Department of Housing and Regional Development

Department overview
- Formed: 25 March 1994
- Preceding Department: Department of Industry, Technology and Regional Development – for the regional development function Department of Human Services and Health – for the housing and local government functions;
- Dissolved: 11 March 1996
- Superseding Department: Department of Transport and Regional Development – for the regional development function Department of Industry, Science and Tourism – for industry aspects of the housing function Department of Social Security – for the Housing and Special Payments Division;
- Jurisdiction: Commonwealth of Australia
- Headquarters: Canberra;
- Minister responsible: Brian Howe;
- Department executive: Andrew Podger, Secretary;

= Department of Housing and Regional Development =

Former Australian government department (1994–1996)

The Department of Housing and Regional Development was an Australian government department that existed between March 1994 and March 1996.

==History==
The department was created by the Keating government on 25 March 1994, dividing the Department of Human Services and Health.
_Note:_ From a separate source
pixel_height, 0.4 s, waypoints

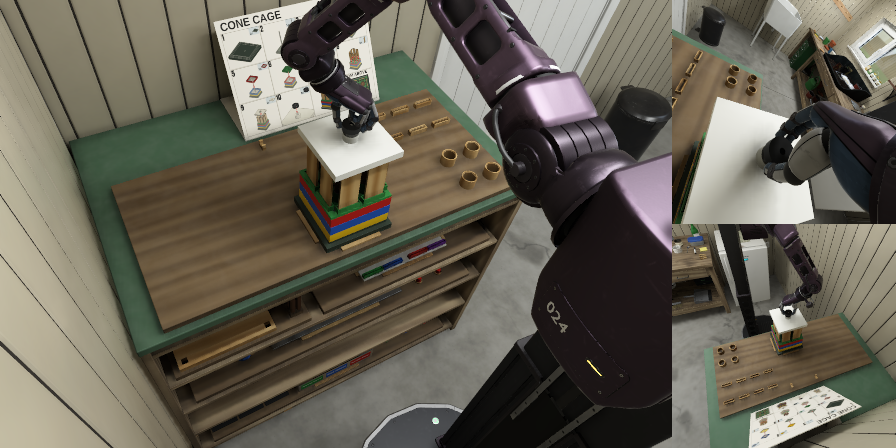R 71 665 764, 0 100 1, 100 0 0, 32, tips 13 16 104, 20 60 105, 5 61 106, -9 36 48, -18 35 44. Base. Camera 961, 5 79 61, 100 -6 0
At the time, media noted that the department was similar to the Whitlam-era Department of Urban and Regional Development, with the key difference being that all funds were to be paid through states and local governments rather than through Australian Government programs.

After the Howard government was elected at the 1996 federal election, Prime Minister John Howard dismantled the department, assigning its welfare housing functions to the Department of Social Security and its industry functions to the newly created Department of Industry, Science and Tourism.

==Scope==
Information about the department's functions and government funding allocation could be found in the Administrative Arrangements Orders, the annual Portfolio Budget Statements and in the Department's annual reports.

According to the Administrative Arrangements Order made on 25 March 1994, the Department dealt with:
- Housing
- Matters relating to local government
- Planning and land management in the Australian Capital Territory
- Regional development

==Structure==
The Department was administered by Australian public servants who were responsible to the Minister for Housing and Regional Development, Brian Howe.

The Secretary of the Department was Andrew Podger.